We set out to correct this by matching the fluid needed to the fluid that is given in the first 24 hours, by predefining the goal. The goal was the reversal of tissue acidosis. Reversal of base deficit was the first goal that we changed compared to other teams. I am not aware of any other team that uses this criteria. Drop in hematocrit or a drop in BUN occurs with adequate resuscitation and other teams in India have used urine output of 0.5ml/kg/ hour as goals for acute pancreatitis. Such goals serve as surogate markers in acute pancreatitis. It is our experience that urine outputs of 1ml/kg/hour serves well during the initial 24 hours following admission and we are aggressive to chieve this clinical goal and monitor for reversal of base deficit. This is similar to burn resuscitation and the end point of a successful resuscitation in burns, using Ringer's lactate is mild metabolic alkalosis. Again, this experience comes from treating large burns to which acute pancreatitis is similar.

This base deficit reflects tissue acidosis and predicts multiorgan failure. We know that most of the death in the early phase of acute pancreatitis is due to multi organ failure. Our premise was that, if we are able to disconnect the chain of events that promote MOF, one can succeed in getting good results in these patients. The second premise by which we used the same criteria, was that adequate fluid resuscitation reduces ichemic damage to pancreatic acinar cells leading to less enzyme leak, less enzyme activation.

Fluid resuscitation goals in acute pancreatitis - existing goals and our goals

In 15 years, that I have used this protocol, I have never had to refer a single patient to any other hospital for care and have lost one patient due to multidrug resistant Klebsiella, that the patient picked while on treatment in another hospital. I am not writing this to boast of any better result, but only to highlight that paying attention to simple details of medical care actually translates into improved patient results. We evolved a check list protocol for acute pancreatitis, that simplified this treatment so that it can be continuously monitored by our specialised nursing team. I am not able to give further details as this is getting ready for academic publication.

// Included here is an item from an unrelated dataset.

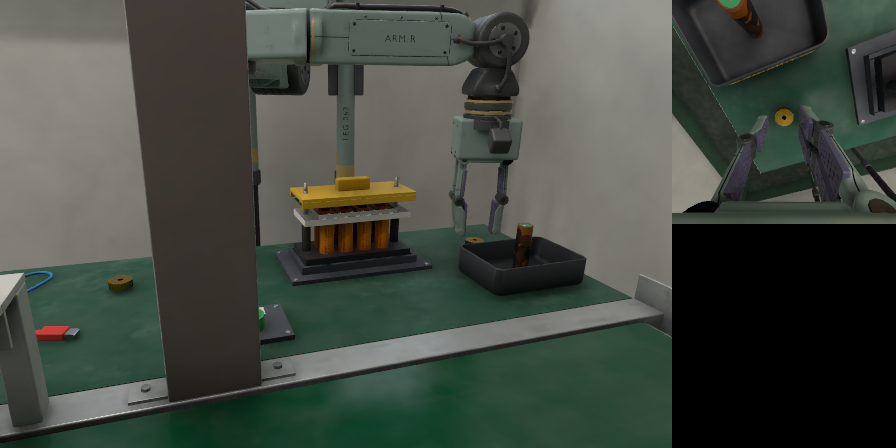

The second glaring defect or over kill in acute pancreatitis is the use of antibiotics. In Chennai, this is a phenomenon, with every pancreatitis patient being treated with Meropenem. It is told that the patient is started on "higher antibiotics", when it is not actually needed. Most of the patients in our treatment do not receive antibiotics as they have never needed it. I prescribe antibiotics to patients with clinical sepsis or patients with pancreatic necrosis. As far as antibiotics are concerned, we keep it simple. It is not needed, unless I define the indication in the given patient.

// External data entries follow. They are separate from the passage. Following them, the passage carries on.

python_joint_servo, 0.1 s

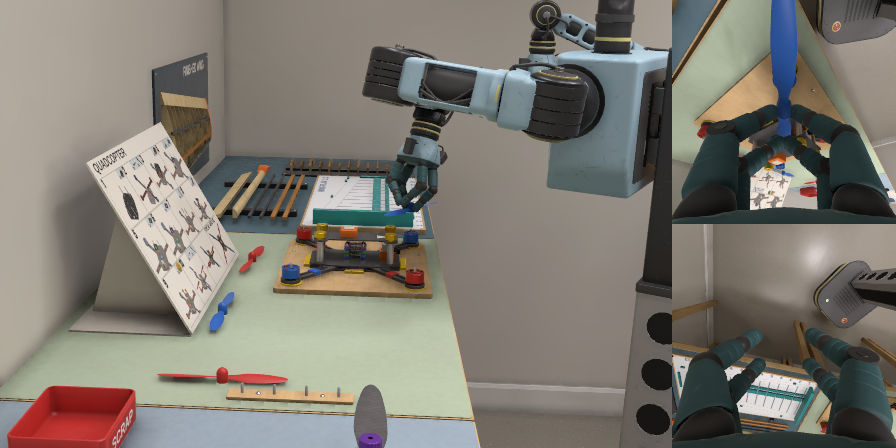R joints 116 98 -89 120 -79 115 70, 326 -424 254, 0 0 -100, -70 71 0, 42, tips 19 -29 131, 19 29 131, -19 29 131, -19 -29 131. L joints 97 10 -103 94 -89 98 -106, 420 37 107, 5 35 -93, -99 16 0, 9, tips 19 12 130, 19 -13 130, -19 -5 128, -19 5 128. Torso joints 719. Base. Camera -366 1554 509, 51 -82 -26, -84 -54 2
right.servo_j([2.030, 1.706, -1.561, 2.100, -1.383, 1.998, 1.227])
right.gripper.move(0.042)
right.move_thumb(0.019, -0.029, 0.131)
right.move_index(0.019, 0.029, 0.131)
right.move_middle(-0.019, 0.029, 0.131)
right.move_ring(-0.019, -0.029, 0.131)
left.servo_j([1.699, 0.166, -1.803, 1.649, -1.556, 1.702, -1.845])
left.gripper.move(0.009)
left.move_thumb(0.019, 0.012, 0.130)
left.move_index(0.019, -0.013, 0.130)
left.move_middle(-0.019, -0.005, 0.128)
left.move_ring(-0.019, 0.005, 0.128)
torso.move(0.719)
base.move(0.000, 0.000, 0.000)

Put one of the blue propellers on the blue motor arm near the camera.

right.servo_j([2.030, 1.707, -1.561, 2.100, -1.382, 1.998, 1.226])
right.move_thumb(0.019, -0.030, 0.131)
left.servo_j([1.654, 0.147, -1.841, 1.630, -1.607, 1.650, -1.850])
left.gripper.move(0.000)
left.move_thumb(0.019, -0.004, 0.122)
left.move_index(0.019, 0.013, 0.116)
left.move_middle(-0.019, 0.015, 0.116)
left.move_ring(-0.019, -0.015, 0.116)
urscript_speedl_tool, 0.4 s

Early feeding is the next key step in acute pancreatitis. Feeding must commence when fluid resuscitation is complete. Any feed is good as long as the patient tolerates it. We have never used formula feeds more than a day. It is easier for our patients to tolerate easily digestible home made foods and allows them to scale up as they feel better. Our feed time is usually within the first 48 hours and we usually discharge patients on day 4, once the necrosis evaluation is complete.

There are 2 peaks that are noted in deaths from acute pancreatitis. The first peak is in the first week after diagnosis, estimated to be roughly 30% and the second peak is in the 4th week, which again is in the 30% range. There are lots of teams presenting patients on pancreatic necrosis during clinical conferences, which surprises me. I am of the belief that if you prevent MOF by adequate resuscitation in the eraly phase, it will also mean less number of patients that have pancreatic necrosis. While the numbers will never reach zero, it will mean less burden on society.

It has been my focus in the treatment of this disease that if you get the patient out of MOF and reduce necrosis by good fluid resuscitation, the challenges of infected pancreatic necrosis and infective deaths falls into insignificance. So far, my experience with this disease tells me that I am on the right path. Only hard data will tell me better things.